Start by making the host service start at boot even when nobody logs in:
```sh
sudo loginctl enable-linger "$USER"
```
Then bring up a session automatically, depending on your desktop:
### Headless GNOME
Have GDM auto-login your user, so a GNOME Wayland session is always running:
```ini
# /etc/gdm3/custom.conf (Ubuntu) · /etc/gdm/custom.conf (Fedora)
[daemon]
AutomaticLoginEnable = true
AutomaticLogin = your-user
```
Then **disable the screen lock** — a locked GNOME session blocks screen capture, and there's no one to
unlock a headless box:
```sh
gsettings set org.gnome.desktop.screensaver lock-enabled false
gsettings set org.gnome.desktop.session idle-delay 0
```
Enable the host user service (section A) and reboot. The host comes up on the auto-login session.
### Headless KDE
punktfunk ships a unit that brings up a headless KWin/Plasma session with no display manager, so the
host has a desktop to stream even with no monitor attached:
```sh
cp scripts/punktfunk-kde-session.service scripts/punktfunk-host.service ~/.config/systemd/user/
# host.env: PUNKTFUNK_COMPOSITOR=kwin, WAYLAND_DISPLAY=wayland-kde
systemctl --user daemon-reload
systemctl --user enable punktfunk-kde-session punktfunk-host
sudo loginctl enable-linger "$USER"
reboot
```
The session unit starts headless KWin; the host unit follows it and starts listening. (KWin only needs
to be up by the time a client connects, so the ordering is soft.)
### Headless Bazzite
On Bazzite, the host launches its own gamescope/Steam session per client, so you don't need a separate
session unit — see [Bazzite](/docs/bazzite).
## Windows
> punktfunk has first-class **Linux and Windows** hosts. On Windows it ships as a signed installer
> with an SCM service and a virtual-display driver — including punktfunk's own **indirect display
> driver** the host pushes frames straight into. The Windows host is newer than the Linux host. (Not
> to be confused with the Windows *client*, which streams *to* a Windows PC.)
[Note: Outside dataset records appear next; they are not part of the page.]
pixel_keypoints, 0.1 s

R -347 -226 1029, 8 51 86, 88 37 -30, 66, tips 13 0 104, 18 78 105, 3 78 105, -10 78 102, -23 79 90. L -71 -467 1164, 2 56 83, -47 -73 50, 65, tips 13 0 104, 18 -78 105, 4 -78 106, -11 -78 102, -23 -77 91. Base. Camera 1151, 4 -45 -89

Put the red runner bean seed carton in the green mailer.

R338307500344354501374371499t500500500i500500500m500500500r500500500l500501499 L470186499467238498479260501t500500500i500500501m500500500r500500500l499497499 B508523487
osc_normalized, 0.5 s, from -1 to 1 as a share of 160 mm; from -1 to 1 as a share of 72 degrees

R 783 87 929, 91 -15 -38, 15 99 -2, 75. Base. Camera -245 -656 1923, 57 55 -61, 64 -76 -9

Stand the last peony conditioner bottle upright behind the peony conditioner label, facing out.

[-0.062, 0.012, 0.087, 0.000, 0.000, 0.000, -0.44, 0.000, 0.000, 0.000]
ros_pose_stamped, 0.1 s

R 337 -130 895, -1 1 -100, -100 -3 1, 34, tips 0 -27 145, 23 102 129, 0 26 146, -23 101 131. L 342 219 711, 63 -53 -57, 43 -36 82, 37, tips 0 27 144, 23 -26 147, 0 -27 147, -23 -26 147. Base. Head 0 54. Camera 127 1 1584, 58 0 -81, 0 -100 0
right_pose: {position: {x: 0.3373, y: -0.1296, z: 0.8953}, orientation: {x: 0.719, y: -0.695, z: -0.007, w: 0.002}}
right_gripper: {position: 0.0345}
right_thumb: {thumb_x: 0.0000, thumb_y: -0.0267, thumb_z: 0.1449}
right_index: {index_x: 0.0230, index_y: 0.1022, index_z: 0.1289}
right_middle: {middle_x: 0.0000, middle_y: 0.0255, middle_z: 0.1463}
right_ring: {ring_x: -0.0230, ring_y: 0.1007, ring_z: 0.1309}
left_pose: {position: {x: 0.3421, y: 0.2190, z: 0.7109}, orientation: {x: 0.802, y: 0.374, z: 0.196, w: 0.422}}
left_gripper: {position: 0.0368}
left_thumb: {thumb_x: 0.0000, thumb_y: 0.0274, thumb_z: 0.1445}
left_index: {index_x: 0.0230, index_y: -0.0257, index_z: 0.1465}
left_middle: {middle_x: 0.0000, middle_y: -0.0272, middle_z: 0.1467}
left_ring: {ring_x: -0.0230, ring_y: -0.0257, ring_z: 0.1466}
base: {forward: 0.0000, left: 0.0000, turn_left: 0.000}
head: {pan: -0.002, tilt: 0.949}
On Windows the host runs as a `LocalSystem` service that launches into the interactive session, so it
captures the secure desktop (UAC / lock screen) and survives reboots with nobody logged in — the same
model Sunshine/Apollo use.
The easy path is the **signed installer**: download `punktfunk-host-setup-<ver>.exe` from the package
registry ([`punktfunk-host-windows`](https://git.unom.io/unom/-/packages)) and run it. It drops the host
into `C:\Program Files\punktfunk`, installs the bundled **pf-vdisplay** virtual-display driver, and
registers + starts the service for you (`/VERYSILENT` for unattended). Upgrades and uninstall are
handled through Add/Remove Programs.
Prefer the CLI? Run `punktfunk-host service install` from an elevated prompt — see
[Windows service](https://git.unom.io/unom/punktfunk/src/branch/main/docs/windows-service.md). For
hardware encode you need a GPU — NVIDIA (NVENC), AMD (AMF), or Intel (QSV); the host falls back to
software H.264 without one.
## Verifying
After a reboot, from another machine on the network:
```sh
punktfunk-probe --discover # or just look for the host in a native client / Moonlight
```
If the host is listed, it's up. If not, check `journalctl --user -u punktfunk-host` on the host.